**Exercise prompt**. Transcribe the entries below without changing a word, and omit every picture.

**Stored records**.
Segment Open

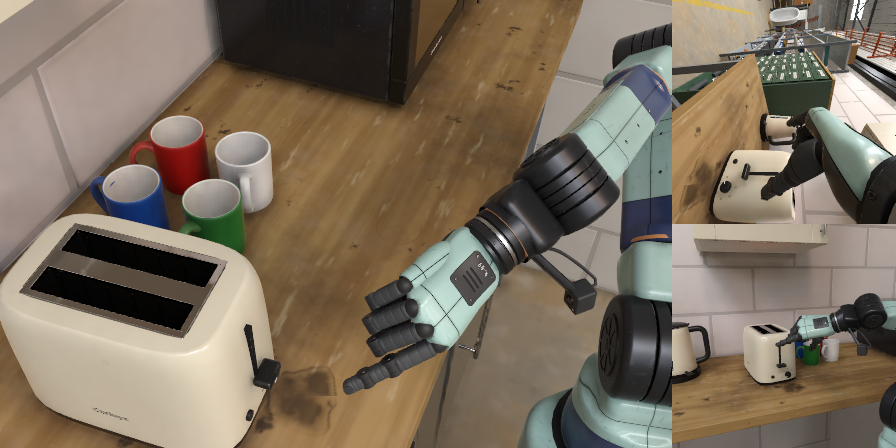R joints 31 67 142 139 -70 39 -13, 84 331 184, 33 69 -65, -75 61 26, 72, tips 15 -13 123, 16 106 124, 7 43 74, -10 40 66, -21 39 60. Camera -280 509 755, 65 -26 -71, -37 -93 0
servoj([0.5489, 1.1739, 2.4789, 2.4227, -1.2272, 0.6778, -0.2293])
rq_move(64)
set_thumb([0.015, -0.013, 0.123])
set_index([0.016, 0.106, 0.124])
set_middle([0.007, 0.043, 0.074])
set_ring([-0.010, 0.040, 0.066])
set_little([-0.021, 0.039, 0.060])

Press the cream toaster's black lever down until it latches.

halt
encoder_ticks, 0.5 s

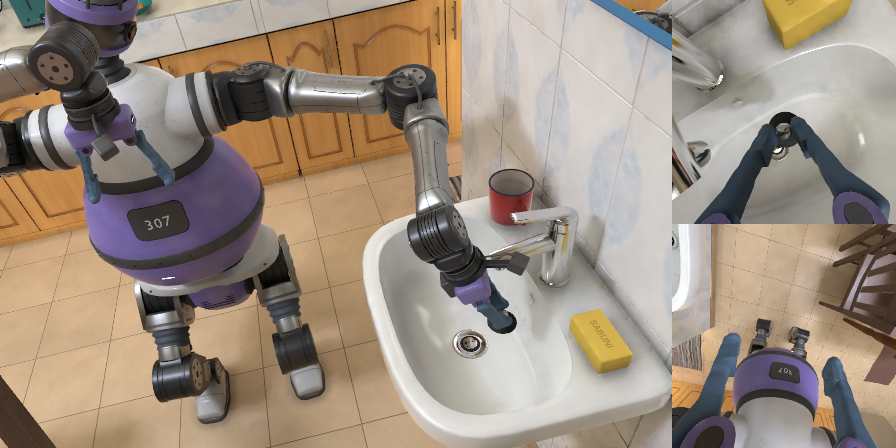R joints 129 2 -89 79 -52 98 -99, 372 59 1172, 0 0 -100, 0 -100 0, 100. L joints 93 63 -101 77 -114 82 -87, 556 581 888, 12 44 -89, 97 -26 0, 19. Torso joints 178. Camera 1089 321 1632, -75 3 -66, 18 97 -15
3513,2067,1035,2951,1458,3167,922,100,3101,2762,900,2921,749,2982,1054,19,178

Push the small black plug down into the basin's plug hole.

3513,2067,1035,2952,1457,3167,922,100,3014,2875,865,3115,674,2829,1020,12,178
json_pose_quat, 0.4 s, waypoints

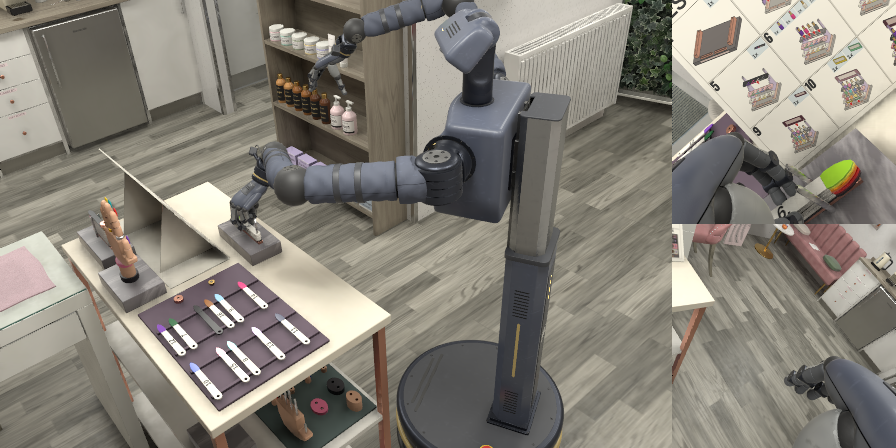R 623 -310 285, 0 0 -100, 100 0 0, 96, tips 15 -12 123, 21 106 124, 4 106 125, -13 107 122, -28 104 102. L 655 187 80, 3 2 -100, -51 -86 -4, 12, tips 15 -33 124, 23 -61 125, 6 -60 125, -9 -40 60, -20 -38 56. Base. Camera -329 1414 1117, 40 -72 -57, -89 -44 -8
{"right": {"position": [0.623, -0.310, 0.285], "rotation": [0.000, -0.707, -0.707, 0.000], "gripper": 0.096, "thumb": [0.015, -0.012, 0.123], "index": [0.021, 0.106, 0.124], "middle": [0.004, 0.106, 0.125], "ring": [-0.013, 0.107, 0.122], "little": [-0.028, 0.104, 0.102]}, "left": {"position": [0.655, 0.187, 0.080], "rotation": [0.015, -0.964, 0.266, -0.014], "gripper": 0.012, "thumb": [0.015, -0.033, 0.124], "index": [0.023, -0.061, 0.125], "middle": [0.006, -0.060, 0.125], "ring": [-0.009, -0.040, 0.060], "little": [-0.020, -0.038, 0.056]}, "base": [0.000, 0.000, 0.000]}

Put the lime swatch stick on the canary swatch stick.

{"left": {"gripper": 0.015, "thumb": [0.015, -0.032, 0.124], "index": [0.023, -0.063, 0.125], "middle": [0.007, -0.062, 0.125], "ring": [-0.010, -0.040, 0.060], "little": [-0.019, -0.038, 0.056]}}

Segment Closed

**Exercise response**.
R joints 31 67 142 139 -70 39 -13, 84 331 184, 33 69 -65, -75 61 26, 72, tips 15 -13 123, 16 106 124, 7 43 74, -10 40 66, -21 39 60. Camera -280 509 755, 65 -26 -71, -37 -93 0
servoj([0.5489, 1.1739, 2.4789, 2.4227, -1.2272, 0.6778, -0.2293])
rq_move(64)
set_thumb([0.015, -0.013, 0.123])
set_index([0.016, 0.106, 0.124])
set_middle([0.007, 0.043, 0.074])
set_ring([-0.010, 0.040, 0.066])
set_little([-0.021, 0.039, 0.060])

Press the cream toaster's black lever down until it latches.

halt
encoder_ticks, 0.5 s

R joints 129 2 -89 79 -52 98 -99, 372 59 1172, 0 0 -100, 0 -100 0, 100. L joints 93 63 -101 77 -114 82 -87, 556 581 888, 12 44 -89, 97 -26 0, 19. Torso joints 178. Camera 1089 321 1632, -75 3 -66, 18 97 -15
3513,2067,1035,2951,1458,3167,922,100,3101,2762,900,2921,749,2982,1054,19,178

Push the small black plug down into the basin's plug hole.

3513,2067,1035,2952,1457,3167,922,100,3014,2875,865,3115,674,2829,1020,12,178
json_pose_quat, 0.4 s, waypoints

R 623 -310 285, 0 0 -100, 100 0 0, 96, tips 15 -12 123, 21 106 124, 4 106 125, -13 107 122, -28 104 102. L 655 187 80, 3 2 -100, -51 -86 -4, 12, tips 15 -33 124, 23 -61 125, 6 -60 125, -9 -40 60, -20 -38 56. Base. Camera -329 1414 1117, 40 -72 -57, -89 -44 -8
{"right": {"position": [0.623, -0.310, 0.285], "rotation": [0.000, -0.707, -0.707, 0.000], "gripper": 0.096, "thumb": [0.015, -0.012, 0.123], "index": [0.021, 0.106, 0.124], "middle": [0.004, 0.106, 0.125], "ring": [-0.013, 0.107, 0.122], "little": [-0.028, 0.104, 0.102]}, "left": {"position": [0.655, 0.187, 0.080], "rotation": [0.015, -0.964, 0.266, -0.014], "gripper": 0.012, "thumb": [0.015, -0.033, 0.124], "index": [0.023, -0.061, 0.125], "middle": [0.006, -0.060, 0.125], "ring": [-0.009, -0.040, 0.060], "little": [-0.020, -0.038, 0.056]}, "base": [0.000, 0.000, 0.000]}

Put the lime swatch stick on the canary swatch stick.

{"left": {"gripper": 0.015, "thumb": [0.015, -0.032, 0.124], "index": [0.023, -0.063, 0.125], "middle": [0.007, -0.062, 0.125], "ring": [-0.010, -0.040, 0.060], "little": [-0.019, -0.038, 0.056]}}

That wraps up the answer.